Datasets from 1000 different seeds

It could be that there's some oddity of the random data from a single seed, so I set up some short scripts to first generate a static collection of 1000 of the datasets as seen above, then collate the results from both versions of scipy. The snippets are as follows:

Make data:

import numpy as np
size=250
random_datasets = {seed: np.random.RandomState(seed).normal(size=(size,3)) 
                   for seed in range(1000)}
np.savez('random_datasets.npz', data=list(random_datasets.values()), seeds=list(random_datasets.keys()))

Test sklearn:

import scipy
import sklearn
import matplotlib.pyplot as plt
import numpy as np
from sklearn.linear_model import ARDRegression

random_datasets = np.load('random_datasets.npz')
random_datasets=dict(zip(random_datasets['seeds'], random_datasets['data']))

def test_ard_regressor(dataset: np.ndarray) -> float:
    X = dataset
    y = X[:,1]
    regressor = ARDRegression(verbose=True)
    regressor.fit(X, y)
    abs_coef_error = np.abs(1 - regressor.coef_[1])
    print(abs_coef_error)
    return abs_coef_error

results = []
for seed, data in random_datasets.items():
    print("Seed:",seed)
    results.append(test_ard_regressor(data))

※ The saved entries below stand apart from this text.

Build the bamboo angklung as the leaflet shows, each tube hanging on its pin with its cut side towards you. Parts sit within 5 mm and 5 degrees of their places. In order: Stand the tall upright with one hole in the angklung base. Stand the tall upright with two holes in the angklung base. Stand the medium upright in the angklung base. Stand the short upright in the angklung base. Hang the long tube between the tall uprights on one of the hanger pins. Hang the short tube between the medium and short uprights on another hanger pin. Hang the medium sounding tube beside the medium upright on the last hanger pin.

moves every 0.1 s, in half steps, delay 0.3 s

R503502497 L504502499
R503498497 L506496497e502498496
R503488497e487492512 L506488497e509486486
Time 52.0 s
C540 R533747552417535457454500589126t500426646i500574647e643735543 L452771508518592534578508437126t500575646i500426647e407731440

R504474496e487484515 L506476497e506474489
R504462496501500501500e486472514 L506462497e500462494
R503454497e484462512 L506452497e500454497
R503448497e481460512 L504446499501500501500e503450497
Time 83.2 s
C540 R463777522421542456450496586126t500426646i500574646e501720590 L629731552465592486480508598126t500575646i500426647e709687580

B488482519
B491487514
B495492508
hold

np.save(f'scipy_{scipy.__version__}_results', np.array(results))

Plot results:

import numpy as np
import matplotlib.pyplot as plt

results_1_2_1 = np.load("./scipy_1.2.1_results.npy")
results_1_3_0 = np.load("./scipy_1.3.0_results.npy")

counts, bin_edges = np.histogram(results_1_2_1)

ax = plt.gca()
ax.hist(results_1_2_1, label="scipy==1.2.1", alpha=0.5, bins=bin_edges)
ax.hist(results_1_3_0, label="scipy==1.3.0", alpha=0.5, bins=bin_edges)
# ax.set_xlim(0, 1.0)
ax.legend()
plt.show()

A little investigating summary statistics of those datasets in notebook gives the following points of comparison:

> np.median(results_1_2_1)
1.1909624002770514e-05
> np.median(results_1_3_0)
0.008368892887510193

>np.percentile(results_1_2_1, 99)
0.03166983391537859
>np.percentile(results_1_3_0, 99)
0.16551247976283737


> results_1_2_1.max()
0.08478086928684647
>results_1_3_0.max()
46606.5545533851 

@timstaley timstaley changed the title ARD Regressor accuracy regression when upgrading Scipy 1.2.1 -> 1.3.0 ARD Regressor accuracy degrades when upgrading Scipy 1.2.1 -> 1.3.0 Jun 10, 2019
@rth
Copy link
Member

rth commented Jun 10, 2019

Thanks for the report. After a quick check ARDRegression uses pinvh from scipy. The cutoff factor for small singular values was recently changed in scipy/scipy#10067 it might be worth setting the previous value in scikit-learn code and see if that allows you to reproduce previous results.

@timstaley
Copy link
Contributor Author

Thanks for the suggestion, I'll see if I can pin that down.

@NicolasHug
Copy link
Member

that's not the first time this change is causing issues in our code #13903

@timstaley
Copy link
Contributor Author

timstaley commented Jun 10, 2019

Yep, a quick-and-dirty patch confirms this is due to the aforementioned pinvh cond changes
(scipy/scipy#10067)

I'll try and clean that up into something more readable and maintainable, making it clear what's a 'choose_pinvh_cutoff' subroutine and that the current option is to just match default scipy behaviour pre 1.3.0.
That should revert the accuracy regression, while leaving room if anyone wants to have a think about a more rigorous approach to computing a sensible pinvh cutoff value (not something I'm up to speed on personally).

@thomasjpfan
Copy link
Member

@NicolasHug The fix in #14067, copies over the old 'pinvh`, maybe we should do the same for #13903 and copy over pinv2?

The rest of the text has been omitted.